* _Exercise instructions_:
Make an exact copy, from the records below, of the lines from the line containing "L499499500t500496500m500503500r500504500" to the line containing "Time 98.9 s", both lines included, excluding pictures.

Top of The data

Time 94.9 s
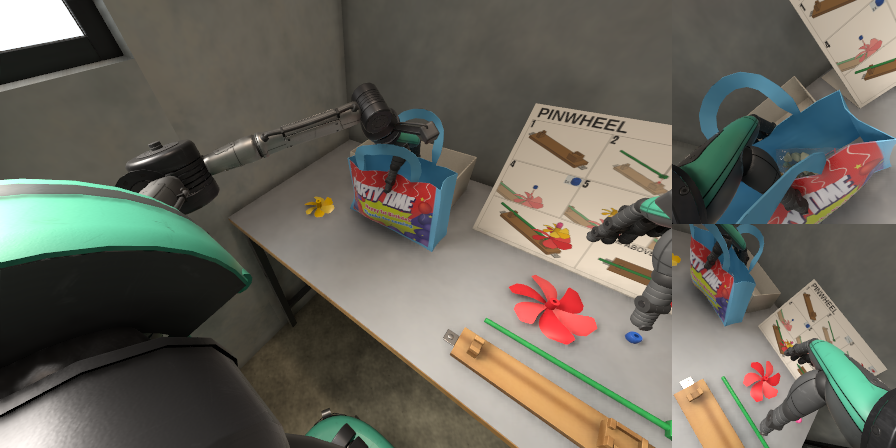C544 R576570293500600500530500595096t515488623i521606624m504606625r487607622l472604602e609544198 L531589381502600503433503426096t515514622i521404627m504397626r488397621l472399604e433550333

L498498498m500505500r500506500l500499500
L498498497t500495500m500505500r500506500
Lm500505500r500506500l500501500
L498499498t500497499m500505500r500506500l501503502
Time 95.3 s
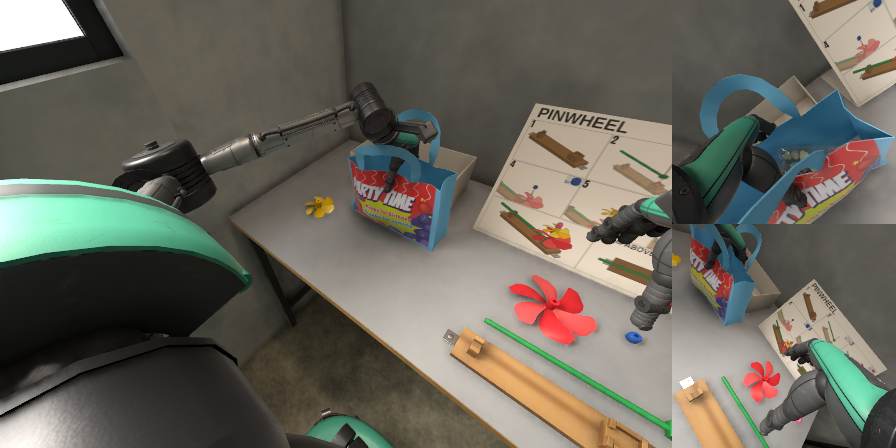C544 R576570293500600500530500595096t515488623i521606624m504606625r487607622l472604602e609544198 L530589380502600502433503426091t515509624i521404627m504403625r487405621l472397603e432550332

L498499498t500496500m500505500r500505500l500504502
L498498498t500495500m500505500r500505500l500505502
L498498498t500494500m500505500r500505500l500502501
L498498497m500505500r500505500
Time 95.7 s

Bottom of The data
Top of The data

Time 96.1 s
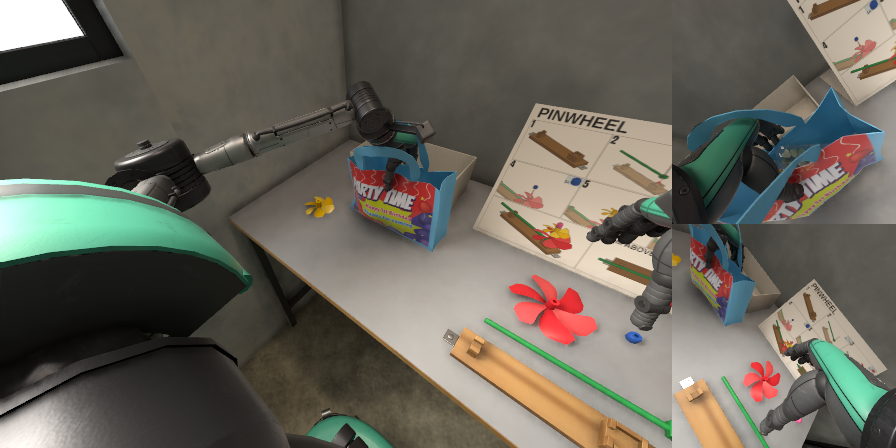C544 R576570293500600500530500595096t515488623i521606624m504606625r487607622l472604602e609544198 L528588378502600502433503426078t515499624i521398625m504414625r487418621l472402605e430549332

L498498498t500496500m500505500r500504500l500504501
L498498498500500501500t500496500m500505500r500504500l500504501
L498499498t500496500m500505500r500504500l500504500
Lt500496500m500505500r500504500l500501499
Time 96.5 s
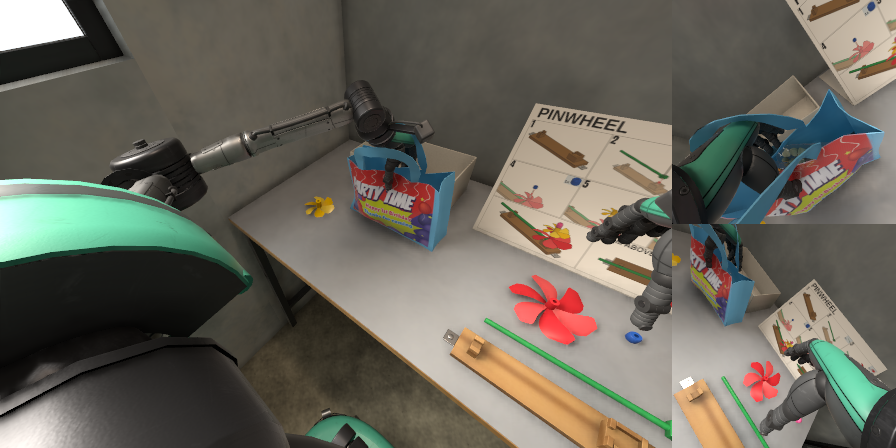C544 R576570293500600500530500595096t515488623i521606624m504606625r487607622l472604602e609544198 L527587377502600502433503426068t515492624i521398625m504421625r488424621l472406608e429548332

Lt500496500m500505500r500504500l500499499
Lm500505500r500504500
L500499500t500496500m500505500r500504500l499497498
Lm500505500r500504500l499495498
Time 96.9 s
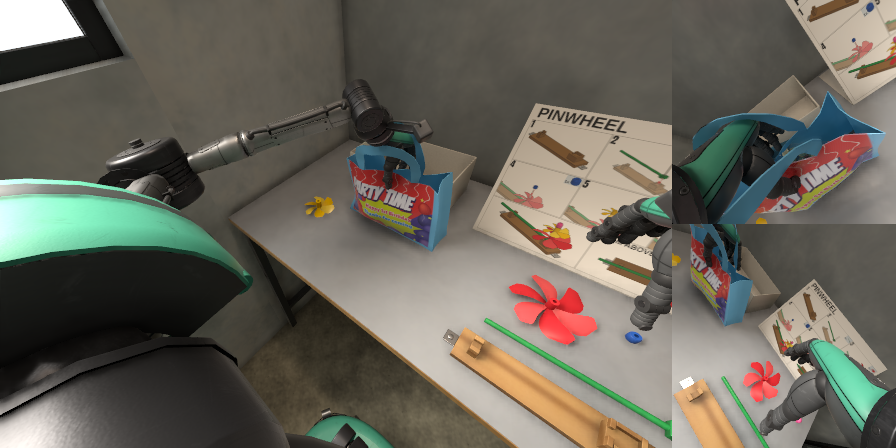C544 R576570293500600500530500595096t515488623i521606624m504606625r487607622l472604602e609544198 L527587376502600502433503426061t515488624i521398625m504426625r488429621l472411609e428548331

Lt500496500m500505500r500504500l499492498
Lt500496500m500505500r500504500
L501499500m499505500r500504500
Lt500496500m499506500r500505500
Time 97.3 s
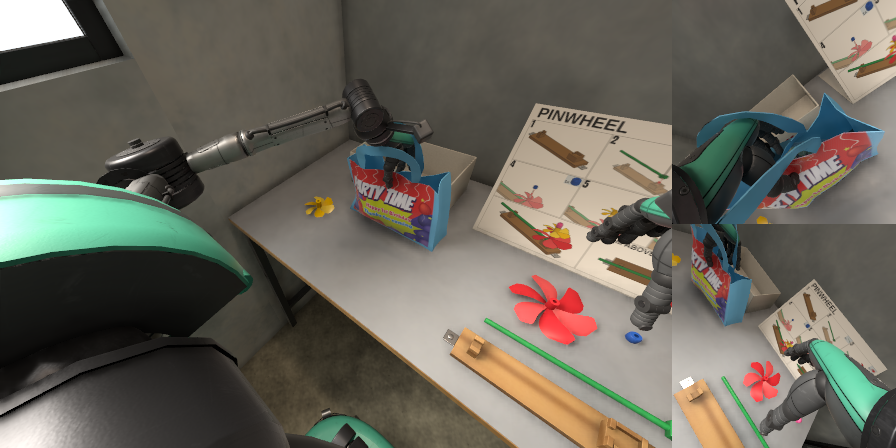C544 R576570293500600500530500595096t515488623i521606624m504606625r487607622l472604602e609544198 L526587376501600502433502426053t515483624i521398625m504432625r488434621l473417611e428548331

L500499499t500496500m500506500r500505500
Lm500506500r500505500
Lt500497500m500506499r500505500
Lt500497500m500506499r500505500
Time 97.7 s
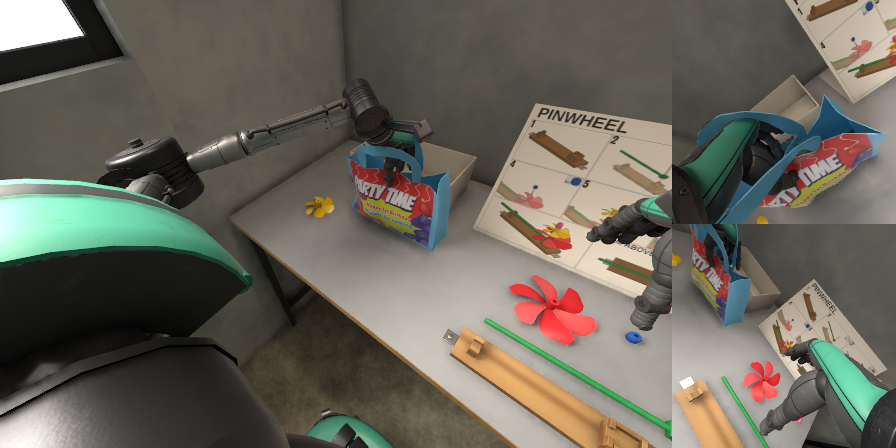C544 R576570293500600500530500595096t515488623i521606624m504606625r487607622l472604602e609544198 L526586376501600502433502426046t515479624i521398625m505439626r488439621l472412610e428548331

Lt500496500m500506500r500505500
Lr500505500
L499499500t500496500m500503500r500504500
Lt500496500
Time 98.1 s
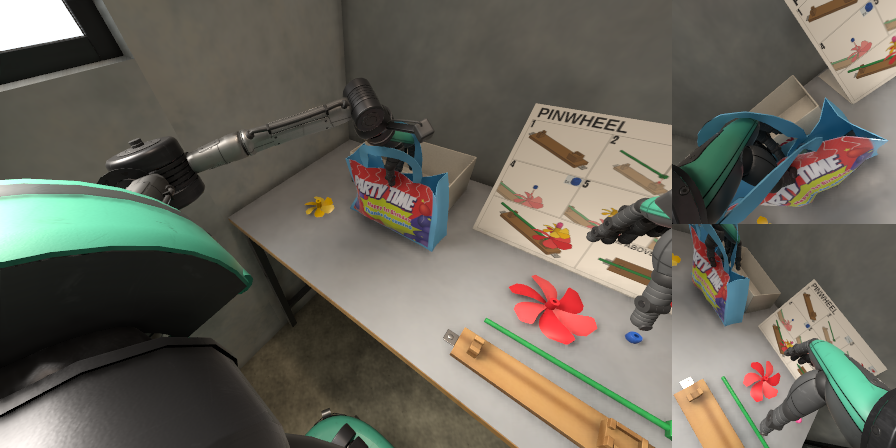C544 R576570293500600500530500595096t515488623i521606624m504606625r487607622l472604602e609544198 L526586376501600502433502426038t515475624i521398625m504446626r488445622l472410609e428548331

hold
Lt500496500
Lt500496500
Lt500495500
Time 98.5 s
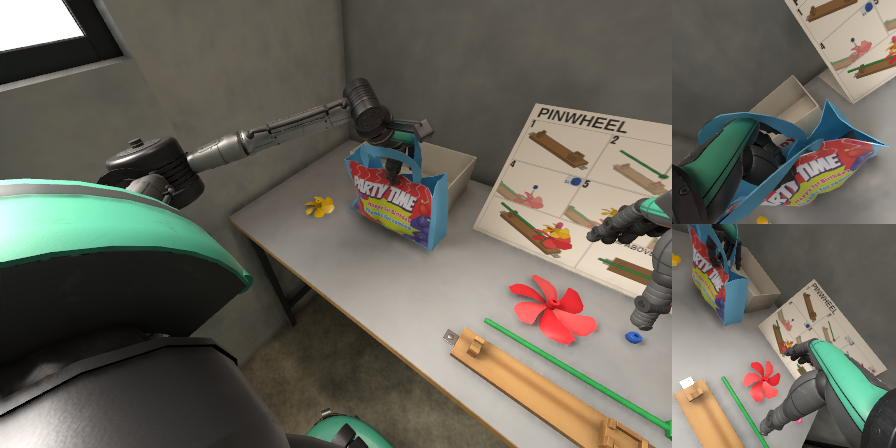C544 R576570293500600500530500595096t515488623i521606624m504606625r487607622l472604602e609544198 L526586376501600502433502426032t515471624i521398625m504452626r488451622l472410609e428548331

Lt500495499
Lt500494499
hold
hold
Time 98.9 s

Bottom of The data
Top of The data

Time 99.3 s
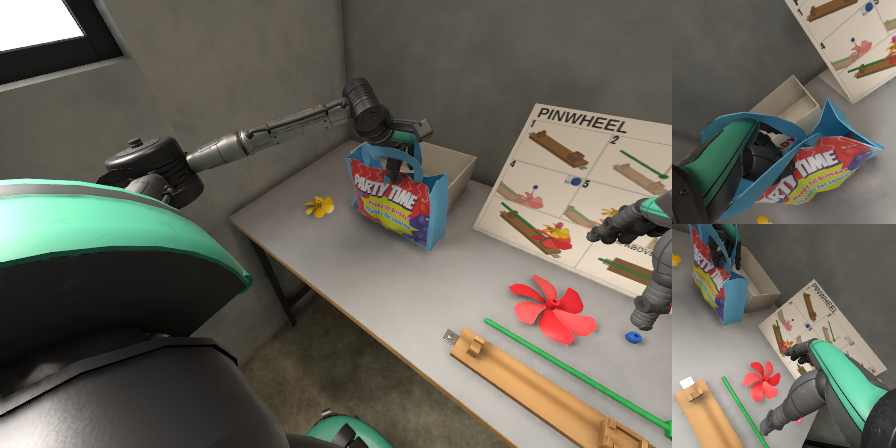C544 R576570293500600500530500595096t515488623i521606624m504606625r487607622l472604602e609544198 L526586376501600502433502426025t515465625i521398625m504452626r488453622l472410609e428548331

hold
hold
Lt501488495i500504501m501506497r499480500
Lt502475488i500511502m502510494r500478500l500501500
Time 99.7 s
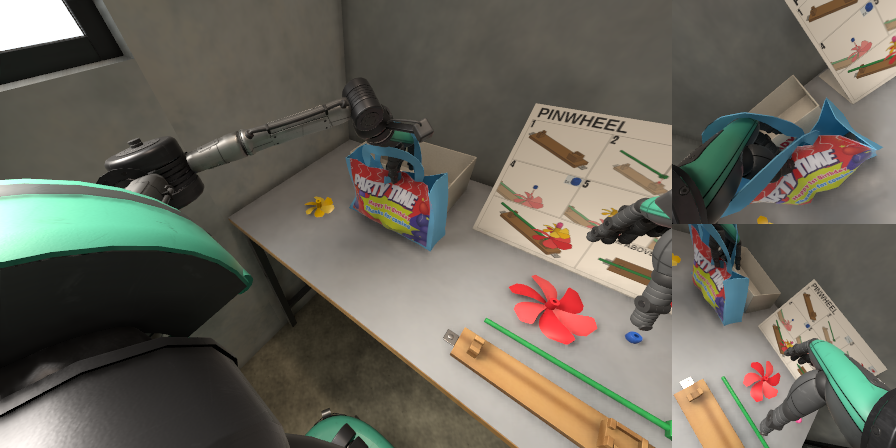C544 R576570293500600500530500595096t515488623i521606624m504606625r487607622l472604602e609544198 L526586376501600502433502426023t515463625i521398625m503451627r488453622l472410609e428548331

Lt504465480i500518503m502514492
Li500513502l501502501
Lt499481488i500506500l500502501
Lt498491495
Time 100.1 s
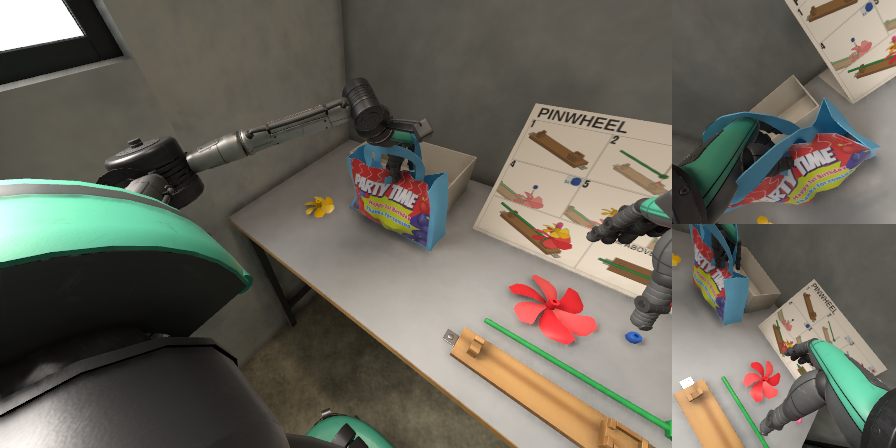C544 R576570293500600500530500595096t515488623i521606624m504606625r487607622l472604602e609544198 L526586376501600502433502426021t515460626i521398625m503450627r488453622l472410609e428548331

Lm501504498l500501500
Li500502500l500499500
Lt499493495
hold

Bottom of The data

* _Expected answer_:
L499499500t500496500m500503500r500504500
Lt500496500
Time 98.1 s
C544 R576570293500600500530500595096t515488623i521606624m504606625r487607622l472604602e609544198 L526586376501600502433502426038t515475624i521398625m504446626r488445622l472410609e428548331

hold
Lt500496500
Lt500496500
Lt500495500
Time 98.5 s
C544 R576570293500600500530500595096t515488623i521606624m504606625r487607622l472604602e609544198 L526586376501600502433502426032t515471624i521398625m504452626r488451622l472410609e428548331

Lt500495499
Lt500494499
hold
hold
Time 98.9 s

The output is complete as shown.